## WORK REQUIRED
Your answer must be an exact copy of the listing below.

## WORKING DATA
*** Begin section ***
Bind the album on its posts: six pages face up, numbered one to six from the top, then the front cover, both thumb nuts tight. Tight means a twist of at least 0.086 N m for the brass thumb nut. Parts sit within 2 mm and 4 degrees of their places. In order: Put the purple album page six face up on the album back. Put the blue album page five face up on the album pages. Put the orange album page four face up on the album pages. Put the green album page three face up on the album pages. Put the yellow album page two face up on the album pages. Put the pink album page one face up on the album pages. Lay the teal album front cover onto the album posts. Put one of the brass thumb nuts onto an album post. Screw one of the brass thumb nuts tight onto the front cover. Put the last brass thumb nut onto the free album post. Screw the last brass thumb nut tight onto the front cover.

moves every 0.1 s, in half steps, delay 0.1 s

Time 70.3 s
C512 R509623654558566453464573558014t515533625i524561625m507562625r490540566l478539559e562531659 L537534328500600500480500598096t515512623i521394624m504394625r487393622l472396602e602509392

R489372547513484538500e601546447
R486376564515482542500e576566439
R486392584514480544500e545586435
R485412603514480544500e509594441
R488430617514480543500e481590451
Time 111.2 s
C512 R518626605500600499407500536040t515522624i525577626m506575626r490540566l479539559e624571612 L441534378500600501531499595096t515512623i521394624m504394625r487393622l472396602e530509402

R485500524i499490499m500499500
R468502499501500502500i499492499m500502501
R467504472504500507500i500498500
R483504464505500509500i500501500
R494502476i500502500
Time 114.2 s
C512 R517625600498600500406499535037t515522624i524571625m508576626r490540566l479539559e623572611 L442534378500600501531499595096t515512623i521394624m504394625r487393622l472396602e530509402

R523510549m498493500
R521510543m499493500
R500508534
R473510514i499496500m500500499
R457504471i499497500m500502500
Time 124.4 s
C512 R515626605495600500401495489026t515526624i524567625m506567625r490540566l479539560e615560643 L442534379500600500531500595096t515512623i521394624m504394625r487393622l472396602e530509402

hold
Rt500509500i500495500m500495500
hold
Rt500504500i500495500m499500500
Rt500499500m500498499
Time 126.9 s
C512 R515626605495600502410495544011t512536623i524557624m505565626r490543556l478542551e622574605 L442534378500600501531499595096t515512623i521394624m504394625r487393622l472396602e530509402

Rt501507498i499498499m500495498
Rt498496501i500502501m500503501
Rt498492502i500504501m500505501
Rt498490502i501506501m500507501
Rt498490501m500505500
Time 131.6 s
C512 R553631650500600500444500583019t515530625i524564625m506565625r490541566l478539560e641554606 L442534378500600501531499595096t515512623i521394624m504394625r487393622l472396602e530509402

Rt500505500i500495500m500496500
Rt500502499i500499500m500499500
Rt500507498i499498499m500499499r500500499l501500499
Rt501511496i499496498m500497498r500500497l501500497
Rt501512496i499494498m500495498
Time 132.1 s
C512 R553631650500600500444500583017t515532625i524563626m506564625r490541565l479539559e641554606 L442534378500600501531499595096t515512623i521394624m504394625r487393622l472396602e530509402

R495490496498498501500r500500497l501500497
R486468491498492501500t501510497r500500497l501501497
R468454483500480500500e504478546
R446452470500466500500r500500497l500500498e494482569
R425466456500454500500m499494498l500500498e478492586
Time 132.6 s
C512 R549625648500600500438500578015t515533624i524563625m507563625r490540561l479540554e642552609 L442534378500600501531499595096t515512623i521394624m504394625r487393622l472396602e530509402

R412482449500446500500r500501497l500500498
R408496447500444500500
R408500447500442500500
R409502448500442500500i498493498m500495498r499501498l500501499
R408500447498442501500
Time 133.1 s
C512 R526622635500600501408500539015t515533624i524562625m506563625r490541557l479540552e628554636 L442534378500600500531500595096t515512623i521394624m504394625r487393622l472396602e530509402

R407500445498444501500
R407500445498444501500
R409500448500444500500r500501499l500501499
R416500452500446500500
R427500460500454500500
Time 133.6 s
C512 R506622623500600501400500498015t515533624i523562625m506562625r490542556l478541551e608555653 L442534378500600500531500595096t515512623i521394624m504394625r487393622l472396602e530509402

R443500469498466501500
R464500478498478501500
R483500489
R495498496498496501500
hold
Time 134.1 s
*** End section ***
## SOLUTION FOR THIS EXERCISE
Bind the album on its posts: six pages face up, numbered one to six from the top, then the front cover, both thumb nuts tight. Tight means a twist of at least 0.086 N m for the brass thumb nut. Parts sit within 2 mm and 4 degrees of their places. In order: Put the purple album page six face up on the album back. Put the blue album page five face up on the album pages. Put the orange album page four face up on the album pages. Put the green album page three face up on the album pages. Put the yellow album page two face up on the album pages. Put the pink album page one face up on the album pages. Lay the teal album front cover onto the album posts. Put one of the brass thumb nuts onto an album post. Screw one of the brass thumb nuts tight onto the front cover. Put the last brass thumb nut onto the free album post. Screw the last brass thumb nut tight onto the front cover.

moves every 0.1 s, in half steps, delay 0.1 s

Time 70.3 s
C512 R509623654558566453464573558014t515533625i524561625m507562625r490540566l478539559e562531659 L537534328500600500480500598096t515512623i521394624m504394625r487393622l472396602e602509392

R489372547513484538500e601546447
R486376564515482542500e576566439
R486392584514480544500e545586435
R485412603514480544500e509594441
R488430617514480543500e481590451
Time 111.2 s
C512 R518626605500600499407500536040t515522624i525577626m506575626r490540566l479539559e624571612 L441534378500600501531499595096t515512623i521394624m504394625r487393622l472396602e530509402

R485500524i499490499m500499500
R468502499501500502500i499492499m500502501
R467504472504500507500i500498500
R483504464505500509500i500501500
R494502476i500502500
Time 114.2 s
C512 R517625600498600500406499535037t515522624i524571625m508576626r490540566l479539559e623572611 L442534378500600501531499595096t515512623i521394624m504394625r487393622l472396602e530509402

R523510549m498493500
R521510543m499493500
R500508534
R473510514i499496500m500500499
R457504471i499497500m500502500
Time 124.4 s
C512 R515626605495600500401495489026t515526624i524567625m506567625r490540566l479539560e615560643 L442534379500600500531500595096t515512623i521394624m504394625r487393622l472396602e530509402

hold
Rt500509500i500495500m500495500
hold
Rt500504500i500495500m499500500
Rt500499500m500498499
Time 126.9 s
C512 R515626605495600502410495544011t512536623i524557624m505565626r490543556l478542551e622574605 L442534378500600501531499595096t515512623i521394624m504394625r487393622l472396602e530509402

Rt501507498i499498499m500495498
Rt498496501i500502501m500503501
Rt498492502i500504501m500505501
Rt498490502i501506501m500507501
Rt498490501m500505500
Time 131.6 s
C512 R553631650500600500444500583019t515530625i524564625m506565625r490541566l478539560e641554606 L442534378500600501531499595096t515512623i521394624m504394625r487393622l472396602e530509402

Rt500505500i500495500m500496500
Rt500502499i500499500m500499500
Rt500507498i499498499m500499499r500500499l501500499
Rt501511496i499496498m500497498r500500497l501500497
Rt501512496i499494498m500495498
Time 132.1 s
C512 R553631650500600500444500583017t515532625i524563626m506564625r490541565l479539559e641554606 L442534378500600501531499595096t515512623i521394624m504394625r487393622l472396602e530509402

R495490496498498501500r500500497l501500497
R486468491498492501500t501510497r500500497l501501497
R468454483500480500500e504478546
R446452470500466500500r500500497l500500498e494482569
R425466456500454500500m499494498l500500498e478492586
Time 132.6 s
C512 R549625648500600500438500578015t515533624i524563625m507563625r490540561l479540554e642552609 L442534378500600501531499595096t515512623i521394624m504394625r487393622l472396602e530509402

R412482449500446500500r500501497l500500498
R408496447500444500500
R408500447500442500500
R409502448500442500500i498493498m500495498r499501498l500501499
R408500447498442501500
Time 133.1 s
C512 R526622635500600501408500539015t515533624i524562625m506563625r490541557l479540552e628554636 L442534378500600500531500595096t515512623i521394624m504394625r487393622l472396602e530509402

R407500445498444501500
R407500445498444501500
R409500448500444500500r500501499l500501499
R416500452500446500500
R427500460500454500500
Time 133.6 s
C512 R506622623500600501400500498015t515533624i523562625m506562625r490542556l478541551e608555653 L442534378500600500531500595096t515512623i521394624m504394625r487393622l472396602e530509402

R443500469498466501500
R464500478498478501500
R483500489
R495498496498496501500
hold
Time 134.1 s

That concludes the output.